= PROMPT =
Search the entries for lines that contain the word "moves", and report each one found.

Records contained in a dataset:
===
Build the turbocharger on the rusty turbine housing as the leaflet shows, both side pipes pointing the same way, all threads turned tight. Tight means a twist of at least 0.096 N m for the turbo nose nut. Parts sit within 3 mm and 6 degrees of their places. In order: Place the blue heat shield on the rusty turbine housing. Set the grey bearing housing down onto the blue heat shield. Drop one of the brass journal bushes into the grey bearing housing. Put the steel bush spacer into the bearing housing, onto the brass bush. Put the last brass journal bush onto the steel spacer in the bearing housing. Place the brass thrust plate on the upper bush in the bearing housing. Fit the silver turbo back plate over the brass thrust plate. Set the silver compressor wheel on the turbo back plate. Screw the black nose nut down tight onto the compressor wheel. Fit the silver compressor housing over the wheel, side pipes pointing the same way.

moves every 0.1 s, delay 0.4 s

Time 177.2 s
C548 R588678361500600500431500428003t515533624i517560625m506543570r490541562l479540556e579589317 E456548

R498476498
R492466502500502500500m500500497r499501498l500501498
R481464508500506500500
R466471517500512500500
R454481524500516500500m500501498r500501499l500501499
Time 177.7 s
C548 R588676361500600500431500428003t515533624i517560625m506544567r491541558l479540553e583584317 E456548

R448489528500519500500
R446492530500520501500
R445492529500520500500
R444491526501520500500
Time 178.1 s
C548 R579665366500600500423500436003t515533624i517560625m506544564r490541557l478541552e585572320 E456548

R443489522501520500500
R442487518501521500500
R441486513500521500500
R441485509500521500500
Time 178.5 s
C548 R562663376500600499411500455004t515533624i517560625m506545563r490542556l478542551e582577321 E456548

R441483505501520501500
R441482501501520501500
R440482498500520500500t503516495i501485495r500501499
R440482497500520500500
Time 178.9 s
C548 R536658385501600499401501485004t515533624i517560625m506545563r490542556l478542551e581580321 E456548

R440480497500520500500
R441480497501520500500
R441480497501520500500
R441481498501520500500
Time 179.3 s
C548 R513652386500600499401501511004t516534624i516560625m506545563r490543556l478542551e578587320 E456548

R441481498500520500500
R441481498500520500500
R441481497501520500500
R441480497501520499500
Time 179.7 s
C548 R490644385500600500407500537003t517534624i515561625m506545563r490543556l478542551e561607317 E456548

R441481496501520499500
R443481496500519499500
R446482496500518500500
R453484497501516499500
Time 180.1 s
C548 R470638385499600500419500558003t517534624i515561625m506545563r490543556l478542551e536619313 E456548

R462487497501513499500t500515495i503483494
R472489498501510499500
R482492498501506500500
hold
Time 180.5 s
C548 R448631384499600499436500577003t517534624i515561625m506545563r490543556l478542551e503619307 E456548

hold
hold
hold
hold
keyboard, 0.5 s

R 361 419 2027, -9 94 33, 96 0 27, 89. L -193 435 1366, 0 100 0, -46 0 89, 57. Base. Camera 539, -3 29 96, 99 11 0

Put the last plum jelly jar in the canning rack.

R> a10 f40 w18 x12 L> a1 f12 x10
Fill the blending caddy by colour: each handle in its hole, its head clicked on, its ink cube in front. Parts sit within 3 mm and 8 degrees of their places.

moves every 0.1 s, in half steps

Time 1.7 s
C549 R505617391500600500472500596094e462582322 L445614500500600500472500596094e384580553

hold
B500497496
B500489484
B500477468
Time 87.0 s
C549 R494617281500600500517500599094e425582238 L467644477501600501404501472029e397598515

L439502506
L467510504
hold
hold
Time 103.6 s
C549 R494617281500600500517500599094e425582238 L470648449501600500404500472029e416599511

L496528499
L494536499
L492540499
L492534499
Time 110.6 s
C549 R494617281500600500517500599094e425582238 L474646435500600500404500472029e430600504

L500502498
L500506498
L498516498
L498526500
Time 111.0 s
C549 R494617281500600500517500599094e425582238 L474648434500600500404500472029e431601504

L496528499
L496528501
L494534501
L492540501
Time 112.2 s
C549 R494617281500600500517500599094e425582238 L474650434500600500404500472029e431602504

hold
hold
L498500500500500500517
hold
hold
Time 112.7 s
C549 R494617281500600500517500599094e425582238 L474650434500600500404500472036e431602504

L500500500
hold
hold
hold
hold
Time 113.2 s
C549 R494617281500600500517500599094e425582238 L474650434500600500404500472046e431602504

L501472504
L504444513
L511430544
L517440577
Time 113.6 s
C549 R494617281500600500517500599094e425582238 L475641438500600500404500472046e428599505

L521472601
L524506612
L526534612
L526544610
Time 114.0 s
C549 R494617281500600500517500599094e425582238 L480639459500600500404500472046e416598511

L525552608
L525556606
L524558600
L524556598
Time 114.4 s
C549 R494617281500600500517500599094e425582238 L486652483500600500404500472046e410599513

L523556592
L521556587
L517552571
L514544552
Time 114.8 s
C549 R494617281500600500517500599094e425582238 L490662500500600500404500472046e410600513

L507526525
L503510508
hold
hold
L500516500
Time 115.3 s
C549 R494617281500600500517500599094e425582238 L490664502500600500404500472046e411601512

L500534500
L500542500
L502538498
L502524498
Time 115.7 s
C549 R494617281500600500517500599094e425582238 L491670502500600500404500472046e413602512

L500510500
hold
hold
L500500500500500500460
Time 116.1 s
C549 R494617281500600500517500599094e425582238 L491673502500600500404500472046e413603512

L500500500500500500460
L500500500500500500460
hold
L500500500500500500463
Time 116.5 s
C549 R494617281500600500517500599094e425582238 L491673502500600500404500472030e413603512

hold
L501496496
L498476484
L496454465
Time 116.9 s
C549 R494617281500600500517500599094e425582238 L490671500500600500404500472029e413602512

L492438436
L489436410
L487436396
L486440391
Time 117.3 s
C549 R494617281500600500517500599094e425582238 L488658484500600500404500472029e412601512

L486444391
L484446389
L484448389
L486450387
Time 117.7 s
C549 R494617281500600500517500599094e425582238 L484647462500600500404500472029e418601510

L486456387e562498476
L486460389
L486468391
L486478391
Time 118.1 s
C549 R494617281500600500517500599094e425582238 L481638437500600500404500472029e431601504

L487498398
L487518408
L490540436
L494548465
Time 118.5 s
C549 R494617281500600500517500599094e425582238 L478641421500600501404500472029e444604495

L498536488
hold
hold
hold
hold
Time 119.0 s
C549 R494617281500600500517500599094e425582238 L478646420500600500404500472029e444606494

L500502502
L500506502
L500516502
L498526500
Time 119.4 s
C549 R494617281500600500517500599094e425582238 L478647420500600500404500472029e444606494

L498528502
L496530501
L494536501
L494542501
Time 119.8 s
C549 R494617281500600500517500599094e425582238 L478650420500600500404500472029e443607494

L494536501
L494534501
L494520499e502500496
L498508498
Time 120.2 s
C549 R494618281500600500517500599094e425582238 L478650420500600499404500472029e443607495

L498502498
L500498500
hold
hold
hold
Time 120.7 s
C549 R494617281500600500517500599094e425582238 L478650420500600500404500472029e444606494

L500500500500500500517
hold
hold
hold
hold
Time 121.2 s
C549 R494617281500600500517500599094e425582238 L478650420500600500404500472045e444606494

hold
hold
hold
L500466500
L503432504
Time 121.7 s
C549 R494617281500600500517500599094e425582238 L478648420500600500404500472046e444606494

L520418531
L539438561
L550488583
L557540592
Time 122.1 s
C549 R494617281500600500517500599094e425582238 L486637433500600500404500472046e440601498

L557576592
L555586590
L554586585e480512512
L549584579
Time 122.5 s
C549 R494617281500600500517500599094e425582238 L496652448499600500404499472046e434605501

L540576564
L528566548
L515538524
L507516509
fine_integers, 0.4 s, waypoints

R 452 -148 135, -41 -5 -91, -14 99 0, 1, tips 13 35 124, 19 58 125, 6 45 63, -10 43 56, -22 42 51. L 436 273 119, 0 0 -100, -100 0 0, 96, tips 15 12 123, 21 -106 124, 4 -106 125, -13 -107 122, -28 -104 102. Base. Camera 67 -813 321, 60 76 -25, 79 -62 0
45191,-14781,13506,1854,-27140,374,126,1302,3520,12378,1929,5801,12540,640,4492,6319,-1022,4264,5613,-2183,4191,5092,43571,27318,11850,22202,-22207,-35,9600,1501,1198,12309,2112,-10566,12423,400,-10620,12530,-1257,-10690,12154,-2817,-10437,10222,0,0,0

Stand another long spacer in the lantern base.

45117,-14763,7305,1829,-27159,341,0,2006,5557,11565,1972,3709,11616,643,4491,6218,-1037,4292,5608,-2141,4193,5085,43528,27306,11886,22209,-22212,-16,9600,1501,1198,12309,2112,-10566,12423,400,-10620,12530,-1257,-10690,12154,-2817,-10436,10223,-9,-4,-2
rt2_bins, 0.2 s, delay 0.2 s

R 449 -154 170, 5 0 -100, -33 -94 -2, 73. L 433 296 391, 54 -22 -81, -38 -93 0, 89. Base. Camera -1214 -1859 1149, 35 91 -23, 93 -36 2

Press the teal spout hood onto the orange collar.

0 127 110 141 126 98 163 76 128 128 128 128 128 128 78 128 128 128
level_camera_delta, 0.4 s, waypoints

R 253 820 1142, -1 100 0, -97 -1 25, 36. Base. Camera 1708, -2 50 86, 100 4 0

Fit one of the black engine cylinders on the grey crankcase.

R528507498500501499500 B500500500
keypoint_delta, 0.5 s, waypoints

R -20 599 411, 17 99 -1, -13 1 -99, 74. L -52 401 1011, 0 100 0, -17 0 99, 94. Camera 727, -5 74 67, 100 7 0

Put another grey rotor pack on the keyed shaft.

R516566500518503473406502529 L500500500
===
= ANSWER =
moves every 0.1 s, delay 0.4 s
moves every 0.1 s, in half steps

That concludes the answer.